Altieri’s lab and an international team of collaborators showed that the MFF gene is amplified in prostate cancer patients, correlating with disease relapse and reduced survival. They also observed elevated expression of the MFF protein in a mouse model of prostate cancer and in tissue samples from patients with other cancer types, including lung cancer and multiple myeloma, compared to normal tissues.

Importantly, researchers implicated the Myc oncoprotein, which is commonly amplified in various cancer types and controls mitochondrial reprogramming during tumor progression, as a key driver of MFF expression.

Altieri and colleagues showed that, in cancer, MFF interacts with VDAC1, a mitochondrial regulator of cell death, shutting down its function to keep tumor cells alive. The researchers found that disruption of the MFF-VDAC1 complex activated multiple mechanisms of mitochondrial cell death, inhibiting tumor cell proliferation and reducing tumor growth in a preclinical model.

“In our setting, MFF targeting delivered preclinical anticancer activity,” said Ekta Agarwal, Ph.D., a postdoctoral fellow in the Altieri laboratory and co-first author on the study. “Our data indicate that disruption of the MFF-VDAC1 complex may represent a novel therapeutic strategy that could potentially be effective in a broad array of cancers.”

Co-authors: Jae Ho Seo (co-first author), and Young Chan Chae from Wistar; Yu Geon Lee from Ulsan National Institute of Science and Technology, Ulsan, Republic of Korea; David S. Garlick from Histo-Scientific Research Laboratories, Mount Jackson, VA; Alessandra Maria Storaci, Stefano Ferrero, Umberto Gianelli, and Valentina Vaira from Fondazione IRCCS Cà Granda Ospedale Maggiore Policlinico, Milan, Italy, and University of Milan, Italy; and Gabriella Gaudioso from Fondazione IRCCS Cà Granda Ospedale Maggiore Policlinico.

Work supported by: National Institutes of Health (NIH) grants P01 CA140043 and R35 CA220446 and grants from Fondazione Cariplo, the Italian Minister of Health and the National Research Foundation of Korea.

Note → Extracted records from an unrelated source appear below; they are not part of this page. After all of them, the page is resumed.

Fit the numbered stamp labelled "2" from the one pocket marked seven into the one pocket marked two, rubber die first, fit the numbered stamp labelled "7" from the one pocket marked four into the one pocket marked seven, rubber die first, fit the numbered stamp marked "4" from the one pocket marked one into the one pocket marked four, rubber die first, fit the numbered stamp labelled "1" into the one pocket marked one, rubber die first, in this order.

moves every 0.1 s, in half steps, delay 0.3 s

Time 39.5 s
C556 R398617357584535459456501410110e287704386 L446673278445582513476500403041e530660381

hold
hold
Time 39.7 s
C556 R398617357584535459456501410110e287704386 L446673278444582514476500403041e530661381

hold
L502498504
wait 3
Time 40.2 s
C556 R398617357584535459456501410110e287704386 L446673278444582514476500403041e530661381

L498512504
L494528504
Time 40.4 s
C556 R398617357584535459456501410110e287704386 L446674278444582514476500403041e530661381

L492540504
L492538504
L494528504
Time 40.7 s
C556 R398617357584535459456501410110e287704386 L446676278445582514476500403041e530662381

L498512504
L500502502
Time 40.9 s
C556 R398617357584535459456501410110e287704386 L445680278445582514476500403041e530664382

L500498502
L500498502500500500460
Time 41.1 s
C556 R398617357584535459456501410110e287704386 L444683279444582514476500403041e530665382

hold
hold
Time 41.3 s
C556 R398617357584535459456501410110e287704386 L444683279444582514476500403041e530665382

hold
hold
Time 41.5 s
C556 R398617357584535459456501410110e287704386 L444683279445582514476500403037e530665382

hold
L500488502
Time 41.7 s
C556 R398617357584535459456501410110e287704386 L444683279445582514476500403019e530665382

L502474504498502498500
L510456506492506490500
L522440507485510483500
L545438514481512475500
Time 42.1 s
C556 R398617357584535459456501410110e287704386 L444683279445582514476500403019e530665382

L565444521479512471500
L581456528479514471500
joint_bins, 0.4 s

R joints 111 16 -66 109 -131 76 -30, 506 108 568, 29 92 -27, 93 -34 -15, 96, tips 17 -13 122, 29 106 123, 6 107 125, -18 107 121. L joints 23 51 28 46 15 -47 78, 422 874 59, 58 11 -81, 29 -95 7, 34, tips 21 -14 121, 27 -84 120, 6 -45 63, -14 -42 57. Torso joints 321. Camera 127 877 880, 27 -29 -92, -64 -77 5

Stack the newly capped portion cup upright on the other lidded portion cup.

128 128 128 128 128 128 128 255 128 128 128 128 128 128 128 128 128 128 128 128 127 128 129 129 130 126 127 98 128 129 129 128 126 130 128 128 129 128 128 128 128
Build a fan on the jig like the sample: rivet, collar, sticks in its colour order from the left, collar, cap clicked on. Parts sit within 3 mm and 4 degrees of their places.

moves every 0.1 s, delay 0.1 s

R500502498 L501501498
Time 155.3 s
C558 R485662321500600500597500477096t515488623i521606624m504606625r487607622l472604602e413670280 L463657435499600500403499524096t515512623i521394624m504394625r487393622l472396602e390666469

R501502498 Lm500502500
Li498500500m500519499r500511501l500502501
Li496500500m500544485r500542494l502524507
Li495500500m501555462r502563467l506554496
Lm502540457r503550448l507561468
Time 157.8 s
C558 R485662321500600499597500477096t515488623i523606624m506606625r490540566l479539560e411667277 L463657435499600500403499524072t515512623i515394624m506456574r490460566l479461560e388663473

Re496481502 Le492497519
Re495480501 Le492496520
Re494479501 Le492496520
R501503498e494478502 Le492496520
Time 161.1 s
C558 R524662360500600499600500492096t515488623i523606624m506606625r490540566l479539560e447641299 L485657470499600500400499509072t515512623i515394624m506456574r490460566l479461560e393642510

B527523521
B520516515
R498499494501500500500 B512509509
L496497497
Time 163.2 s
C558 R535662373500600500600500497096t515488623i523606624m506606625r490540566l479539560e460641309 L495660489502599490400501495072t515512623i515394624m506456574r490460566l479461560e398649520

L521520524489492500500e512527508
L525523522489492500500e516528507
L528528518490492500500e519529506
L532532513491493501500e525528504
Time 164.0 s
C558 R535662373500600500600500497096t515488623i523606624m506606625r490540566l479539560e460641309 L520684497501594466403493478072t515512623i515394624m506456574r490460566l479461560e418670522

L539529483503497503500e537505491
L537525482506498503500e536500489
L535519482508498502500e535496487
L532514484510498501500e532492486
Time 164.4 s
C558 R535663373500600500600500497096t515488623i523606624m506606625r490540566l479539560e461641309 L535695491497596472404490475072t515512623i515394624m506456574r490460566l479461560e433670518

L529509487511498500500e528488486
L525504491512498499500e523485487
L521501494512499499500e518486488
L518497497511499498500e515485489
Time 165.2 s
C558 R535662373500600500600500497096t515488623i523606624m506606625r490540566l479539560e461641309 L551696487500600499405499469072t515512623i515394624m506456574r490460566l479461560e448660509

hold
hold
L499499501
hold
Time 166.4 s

Additional support was provided by the Ulsan National Institute of Science and Technology (UNIST), Korea, and the University of Milan, Italy. Core support for The Wistar Institute was provided by the Cancer Center Support Grant P30CA010815.

Publication information: Mitochondrial fission factor is a novel Myc-dependent regulator of mitochondrial permeability in cancer, EBioMedicine (2019). Online publication.

###

The Wistar Institute is an international leader in biomedical research with special expertise in cancer, immunology, infectious disease research, and vaccine development. Founded in 1892 as the first independent nonprofit biomedical research institute in the United States, Wistar has held the prestigious Cancer Center designation from the National Cancer Institute since 1972. The Institute works actively to ensure that research advances move from the laboratory to the clinic as quickly as possible. wistar.org.